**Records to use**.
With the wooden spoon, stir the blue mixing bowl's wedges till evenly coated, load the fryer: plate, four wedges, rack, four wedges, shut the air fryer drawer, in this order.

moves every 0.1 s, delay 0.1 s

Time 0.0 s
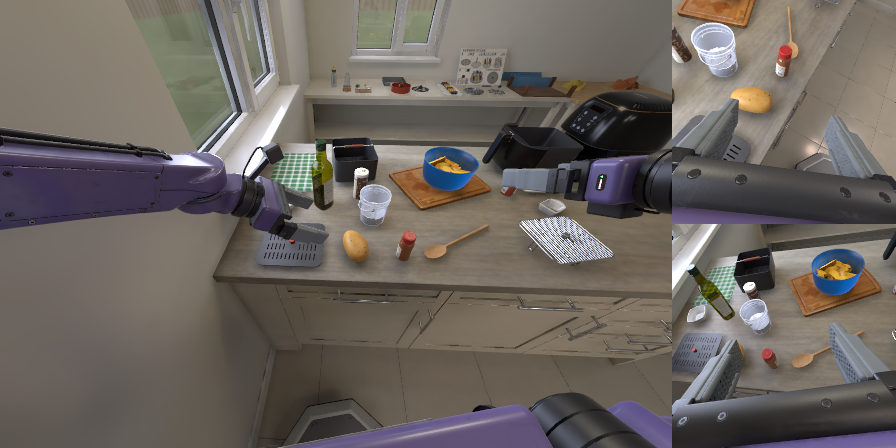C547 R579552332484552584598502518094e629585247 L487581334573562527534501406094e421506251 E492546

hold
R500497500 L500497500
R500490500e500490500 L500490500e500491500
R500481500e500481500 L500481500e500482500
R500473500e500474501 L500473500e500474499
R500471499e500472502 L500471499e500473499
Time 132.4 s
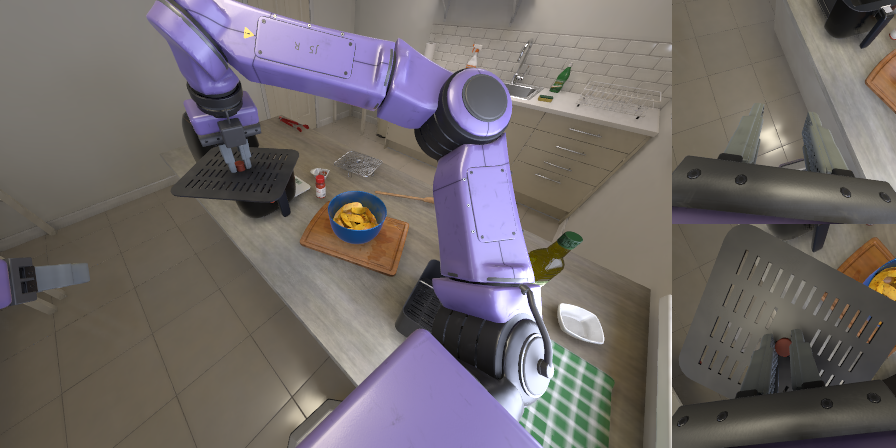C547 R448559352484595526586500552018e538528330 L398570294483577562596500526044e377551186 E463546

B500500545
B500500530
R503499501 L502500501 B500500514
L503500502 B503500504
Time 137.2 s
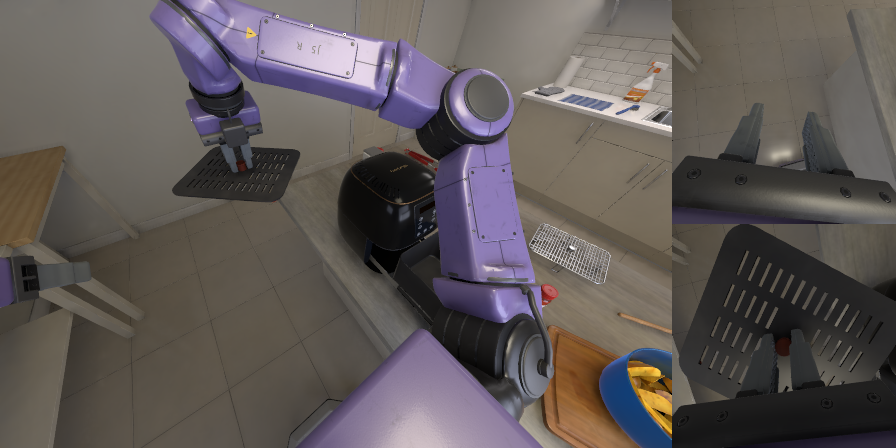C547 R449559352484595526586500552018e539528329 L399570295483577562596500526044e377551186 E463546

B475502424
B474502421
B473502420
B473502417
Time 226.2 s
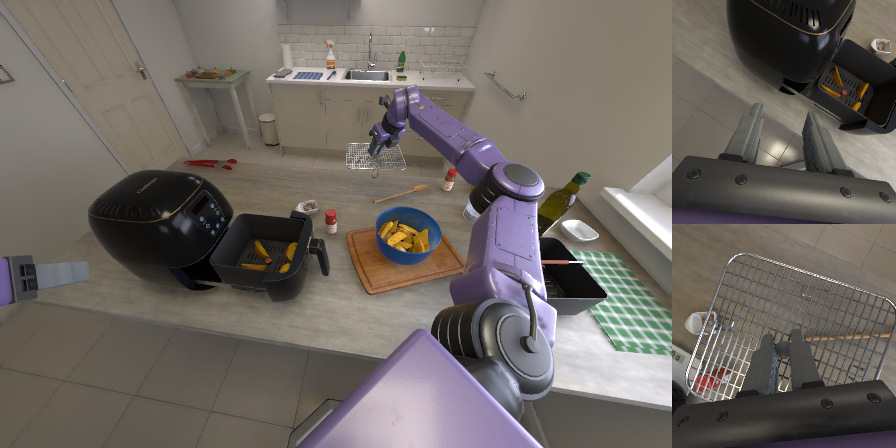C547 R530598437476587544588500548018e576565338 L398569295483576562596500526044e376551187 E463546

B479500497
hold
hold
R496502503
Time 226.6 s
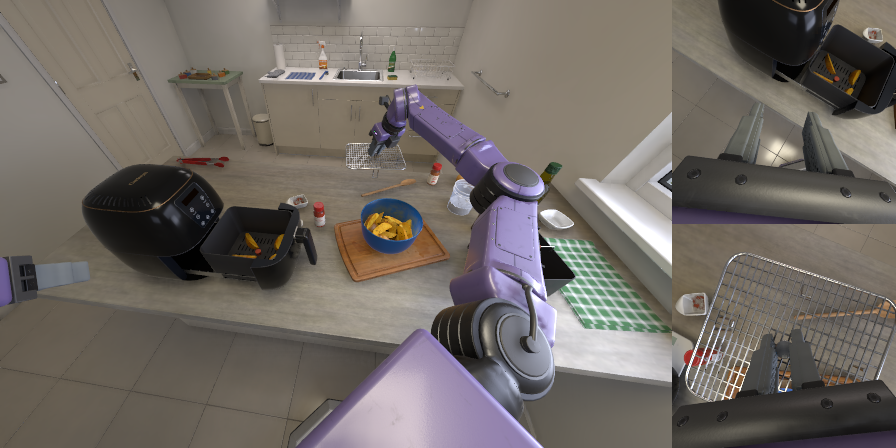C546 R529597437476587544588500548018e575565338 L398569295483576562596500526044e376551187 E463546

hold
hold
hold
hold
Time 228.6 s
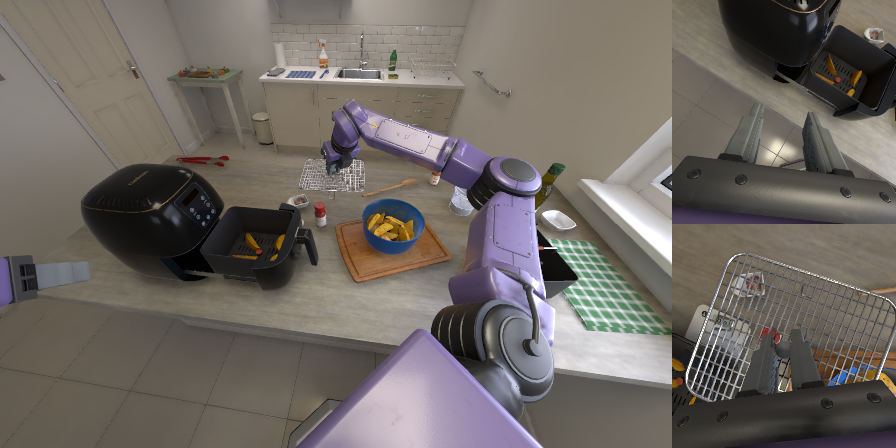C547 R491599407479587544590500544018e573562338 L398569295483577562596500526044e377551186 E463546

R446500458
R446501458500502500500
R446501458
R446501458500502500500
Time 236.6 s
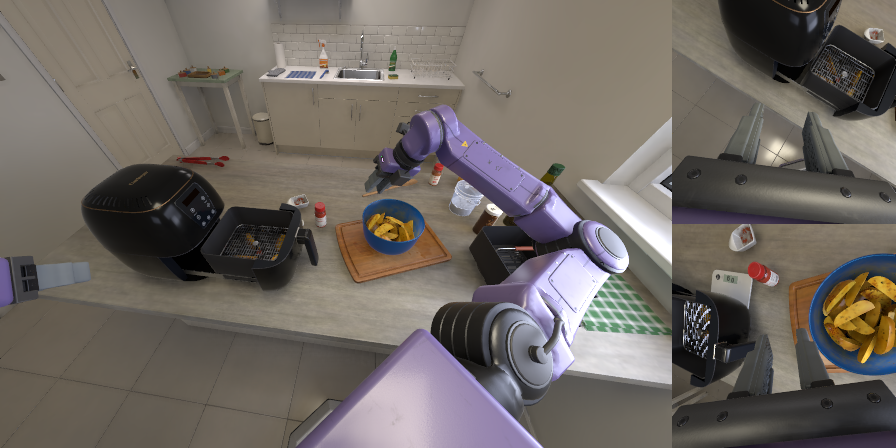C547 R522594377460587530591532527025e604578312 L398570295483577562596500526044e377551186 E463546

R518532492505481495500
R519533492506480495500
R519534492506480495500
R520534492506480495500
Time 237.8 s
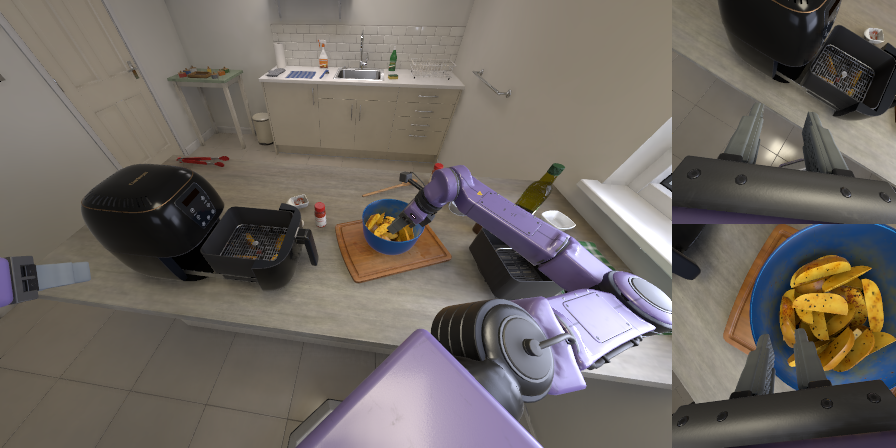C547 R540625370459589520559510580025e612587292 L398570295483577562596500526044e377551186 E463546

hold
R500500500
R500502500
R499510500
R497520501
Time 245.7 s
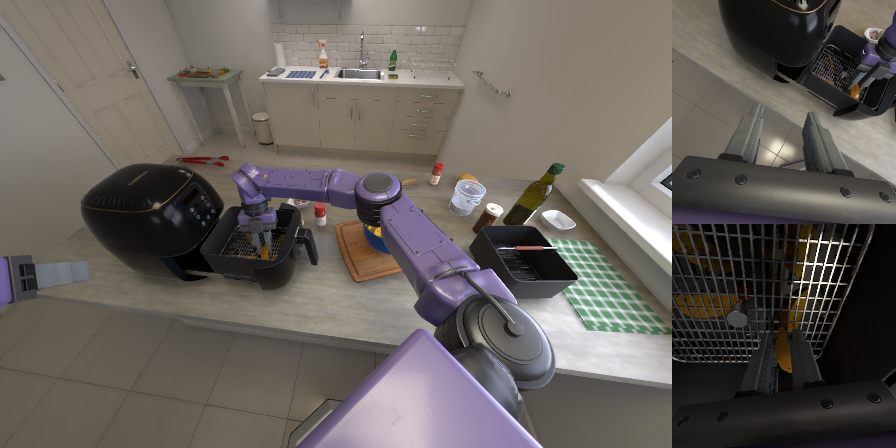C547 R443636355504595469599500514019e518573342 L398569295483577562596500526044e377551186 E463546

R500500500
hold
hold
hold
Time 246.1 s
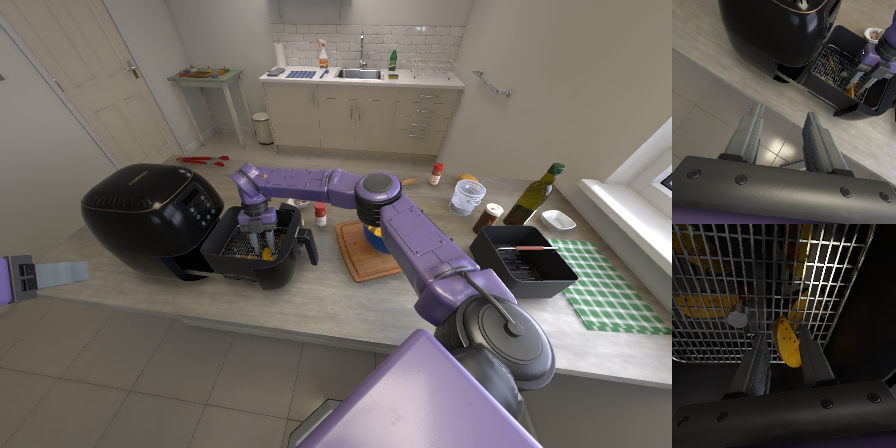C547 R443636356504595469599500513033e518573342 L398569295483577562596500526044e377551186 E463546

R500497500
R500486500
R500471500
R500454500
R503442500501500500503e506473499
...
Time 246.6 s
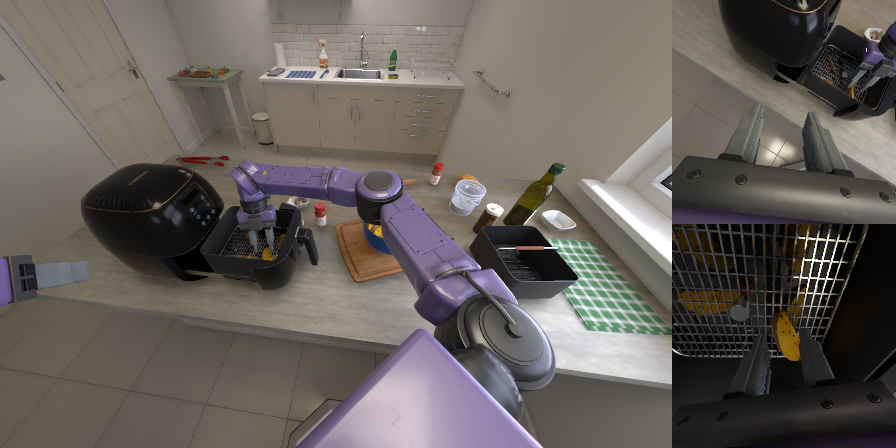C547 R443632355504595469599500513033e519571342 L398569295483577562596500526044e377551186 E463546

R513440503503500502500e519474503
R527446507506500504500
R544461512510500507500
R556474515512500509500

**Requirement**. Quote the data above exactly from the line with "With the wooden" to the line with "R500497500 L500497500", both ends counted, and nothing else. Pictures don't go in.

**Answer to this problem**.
With the wooden spoon, stir the blue mixing bowl's wedges till evenly coated, load the fryer: plate, four wedges, rack, four wedges, shut the air fryer drawer, in this order.

moves every 0.1 s, delay 0.1 s

Time 0.0 s
C547 R579552332484552584598502518094e629585247 L487581334573562527534501406094e421506251 E492546

hold
R500497500 L500497500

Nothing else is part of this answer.